No. 8 – Maccabi Ashdod
- Position: Small forward / shooting guard
- League: Israeli Basketball Premier League

Personal information
- Born: 12 December 1993 (age 32) Eilat, Israel
- Listed height: 1.98 m (6 ft 6 in)
- Listed weight: 93 kg (205 lb)

Career information
- NBA draft: 2015: undrafted
- Playing career: 2012–present

Career history
- 2012–2017: Maccabi Rishon LeZion
- 2017–2018: Bnei Herzliya
- 2018–2021: Joventut
- 2021–2022: Bnei Herzliya
- 2022–2024: Hapoel Holon
- 2025–2026: Ironi Ness Ziona
- 2026–present: Maccabi Ashdod

Career highlights
- Israeli League champion (2016); 4× Israeli League All-Star (2015–2018); All-Israeli League First Team (2015); All-Israeli League Second Team (2016); Israeli League Rising Star (2015); Israeli League Most Improved Player (2014);
- Stats at Basketball Reference

= Shawn Dawson =

American-Israeli basketball player (born 1993)
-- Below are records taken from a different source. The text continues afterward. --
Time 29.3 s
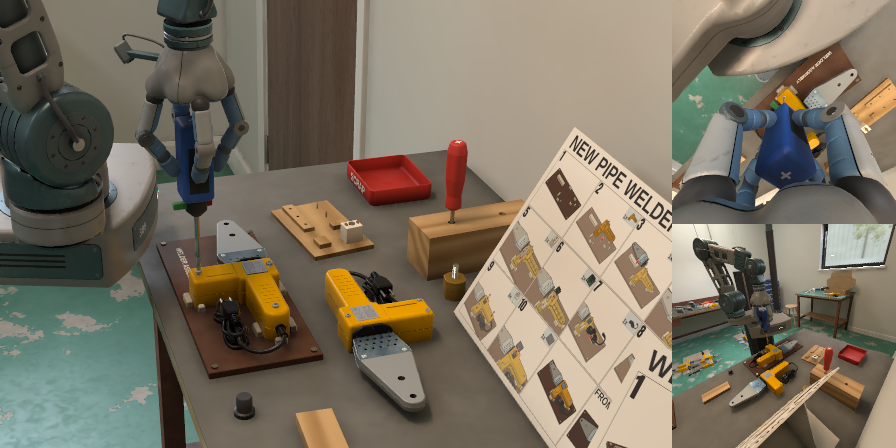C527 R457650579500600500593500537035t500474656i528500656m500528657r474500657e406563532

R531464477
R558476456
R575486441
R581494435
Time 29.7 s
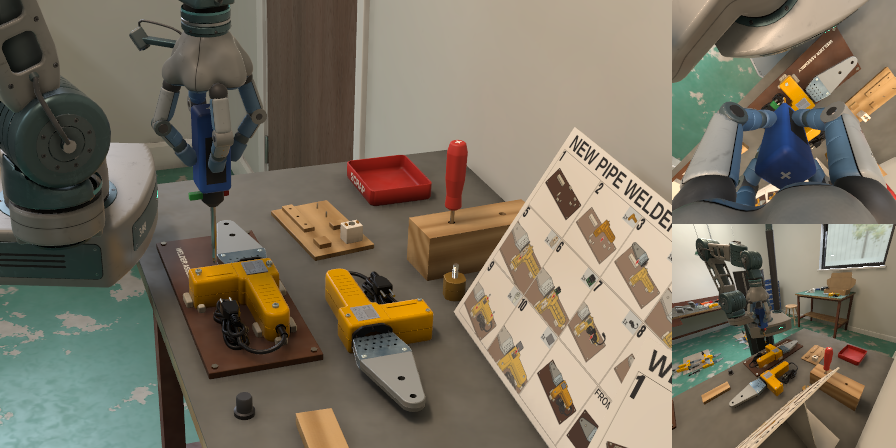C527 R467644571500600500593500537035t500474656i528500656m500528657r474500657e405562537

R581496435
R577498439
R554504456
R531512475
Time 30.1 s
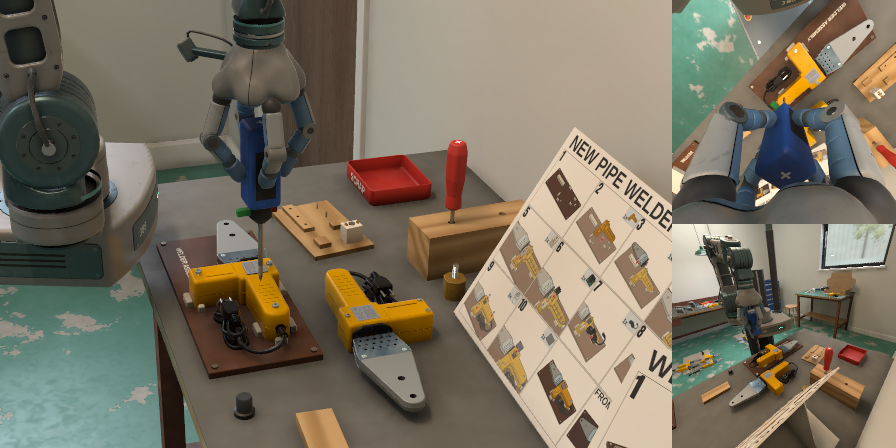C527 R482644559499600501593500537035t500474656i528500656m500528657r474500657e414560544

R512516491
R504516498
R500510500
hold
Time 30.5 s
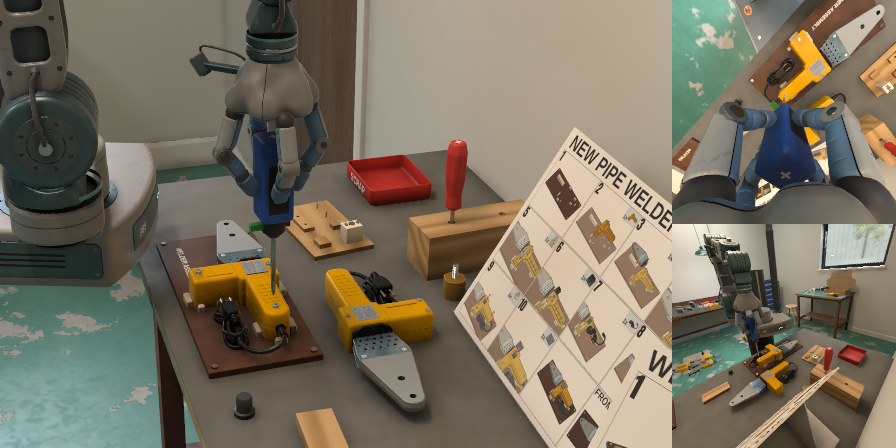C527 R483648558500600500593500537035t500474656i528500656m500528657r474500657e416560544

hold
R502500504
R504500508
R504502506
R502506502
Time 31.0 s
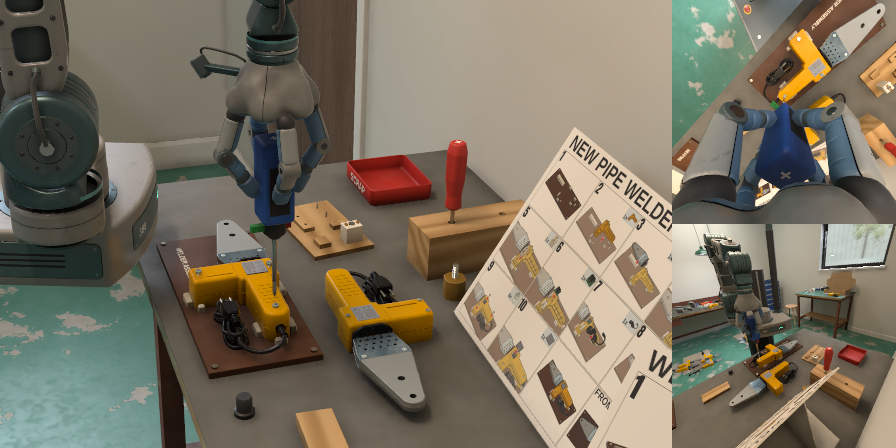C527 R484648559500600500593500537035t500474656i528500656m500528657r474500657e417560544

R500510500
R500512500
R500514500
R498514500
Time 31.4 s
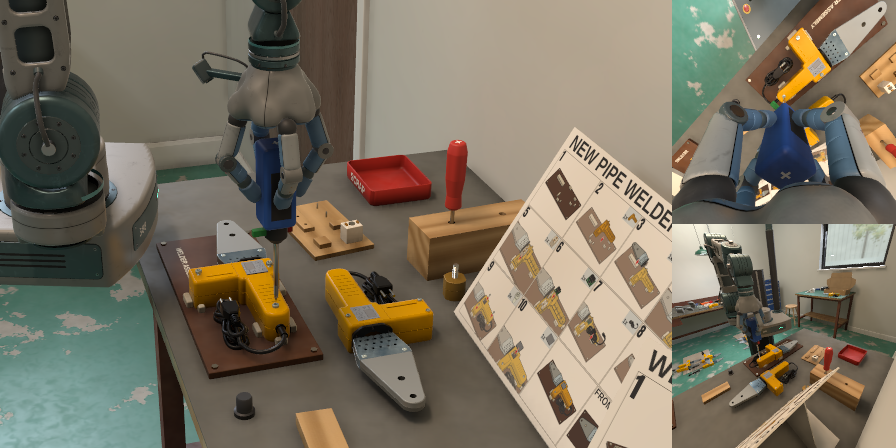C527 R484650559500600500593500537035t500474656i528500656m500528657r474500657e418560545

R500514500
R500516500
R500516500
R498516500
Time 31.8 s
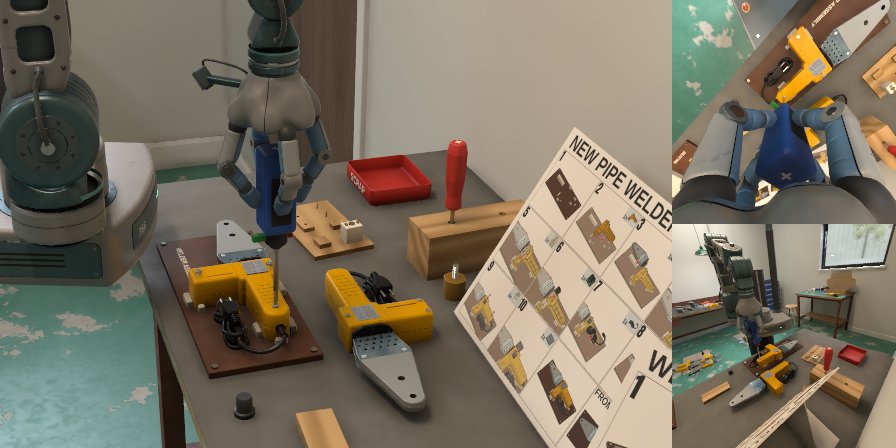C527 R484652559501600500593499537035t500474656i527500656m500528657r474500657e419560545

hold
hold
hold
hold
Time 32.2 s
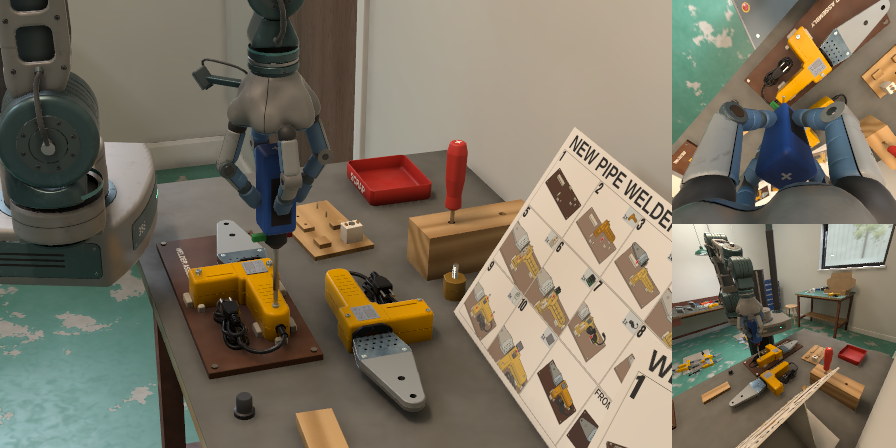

Shawn Dawson (שון דאוסון; born 12 December 1993) is an American-Israeli professional basketball player for Maccabi Ashdod of the Israeli Basketball Premier League. He is the son of former basketball player Joe Dawson. He was named the Israeli Basketball Premier League Most Improved Player in 2014, the Israeli Basketball Premier League Rising Star and All-Israeli League First Team in 2015, and a 4× Israeli Basketball Premier League All-Star in 2015–2018. He has also played for the Israeli national basketball team.

== Early life ==
Dawson was born in Eilat, Israel. His father Joe Dawson is an American basketball player who played in Israel for more than 20 years, and acquired Israeli citizenship upon his marriage. His mother, Iris, is an Israeli woman of Yemenite-Jewish ancestry. His parents divorced when he was 7, and he lived with his mother in Eilat, Israel.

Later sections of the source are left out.